Thanks to the Debian Med team, SortMeRNA 2.0 is now a package in Debian. Thanks to Andreas Tille for the sortmerna and indexdb_rna man pages (version 2.0). These have been updated for 2.1 in the master repository.

GNU Guix

Thanks to Ben Woodcroft for adding SortMeRNA 2.1 to GNU Guix, find the package here.

QIIME

SortMeRNA 2.0 can be used in QIIME's pick_closed_reference_otus.py, pick_open_reference_otus.py and assign_taxonomy.py scripts.

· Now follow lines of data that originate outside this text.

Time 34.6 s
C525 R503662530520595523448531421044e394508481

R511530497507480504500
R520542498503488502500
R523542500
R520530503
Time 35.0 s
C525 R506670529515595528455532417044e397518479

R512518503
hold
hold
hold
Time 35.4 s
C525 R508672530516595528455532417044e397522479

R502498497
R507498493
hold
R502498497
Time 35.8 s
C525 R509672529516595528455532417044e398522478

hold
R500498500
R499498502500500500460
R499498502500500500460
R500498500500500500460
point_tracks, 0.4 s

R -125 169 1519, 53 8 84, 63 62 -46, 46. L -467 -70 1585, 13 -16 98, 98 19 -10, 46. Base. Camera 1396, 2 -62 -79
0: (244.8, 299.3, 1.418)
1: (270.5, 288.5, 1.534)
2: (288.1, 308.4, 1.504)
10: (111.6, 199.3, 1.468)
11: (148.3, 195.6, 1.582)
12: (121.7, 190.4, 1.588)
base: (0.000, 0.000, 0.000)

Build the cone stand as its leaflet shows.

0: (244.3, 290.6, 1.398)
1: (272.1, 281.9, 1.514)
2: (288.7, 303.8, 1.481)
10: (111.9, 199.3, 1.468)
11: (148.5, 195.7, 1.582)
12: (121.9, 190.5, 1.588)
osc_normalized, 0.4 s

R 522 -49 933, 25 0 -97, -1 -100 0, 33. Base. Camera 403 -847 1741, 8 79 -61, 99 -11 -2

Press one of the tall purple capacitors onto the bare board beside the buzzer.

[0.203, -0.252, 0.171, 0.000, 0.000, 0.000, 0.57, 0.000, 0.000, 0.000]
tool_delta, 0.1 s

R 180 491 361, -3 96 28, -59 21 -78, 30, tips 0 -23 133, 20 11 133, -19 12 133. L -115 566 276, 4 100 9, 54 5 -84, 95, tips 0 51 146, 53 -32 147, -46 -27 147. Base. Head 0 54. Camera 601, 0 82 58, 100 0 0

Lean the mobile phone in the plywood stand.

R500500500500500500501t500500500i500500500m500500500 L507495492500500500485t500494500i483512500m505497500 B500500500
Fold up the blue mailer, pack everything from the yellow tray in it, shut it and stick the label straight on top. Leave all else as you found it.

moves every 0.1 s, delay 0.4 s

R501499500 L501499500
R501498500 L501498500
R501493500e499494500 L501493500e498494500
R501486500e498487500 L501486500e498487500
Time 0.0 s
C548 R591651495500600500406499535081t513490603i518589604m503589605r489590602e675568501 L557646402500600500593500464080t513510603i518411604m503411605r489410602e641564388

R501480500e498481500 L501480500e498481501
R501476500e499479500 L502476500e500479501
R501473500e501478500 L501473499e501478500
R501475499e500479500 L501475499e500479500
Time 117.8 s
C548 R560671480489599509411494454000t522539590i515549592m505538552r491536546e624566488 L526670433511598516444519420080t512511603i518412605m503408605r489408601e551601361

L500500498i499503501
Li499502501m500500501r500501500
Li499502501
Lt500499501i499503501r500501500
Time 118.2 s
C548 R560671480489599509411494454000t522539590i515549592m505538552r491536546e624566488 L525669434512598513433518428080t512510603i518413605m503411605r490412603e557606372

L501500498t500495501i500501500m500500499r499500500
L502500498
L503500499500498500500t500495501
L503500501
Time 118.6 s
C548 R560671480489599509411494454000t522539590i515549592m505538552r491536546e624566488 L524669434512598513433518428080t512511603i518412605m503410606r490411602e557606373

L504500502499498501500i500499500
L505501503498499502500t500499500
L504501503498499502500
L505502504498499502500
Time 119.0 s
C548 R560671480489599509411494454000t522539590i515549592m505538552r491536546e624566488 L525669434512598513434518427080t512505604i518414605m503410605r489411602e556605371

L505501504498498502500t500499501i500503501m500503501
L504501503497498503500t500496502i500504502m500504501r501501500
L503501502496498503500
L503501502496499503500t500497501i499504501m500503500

Note: At the moment, only 2.0 is compatible with QIIME.

Taxonomies

The folder rRNA_databases/silva_ids_acc_tax.tar.gz contains SILVA taxonomy strings (extracted from XML file generated by ARB) for each of the reference sequences in the representative databases. The format of the files is three tab-separated columns, the first being the reference sequence ID, the second being the accession number and the final column is the taxonomy.

Citation

If you use SortMeRNA, please cite: Kopylova E., Noé L. and Touzet H., "SortMeRNA: Fast and accurate filtering of ribosomal RNAs in metatranscriptomic data", Bioinformatics (2012), doi: 10.1093/bioinformatics/bts611.

Contributors

See AUTHORS for a list of contributors to this project.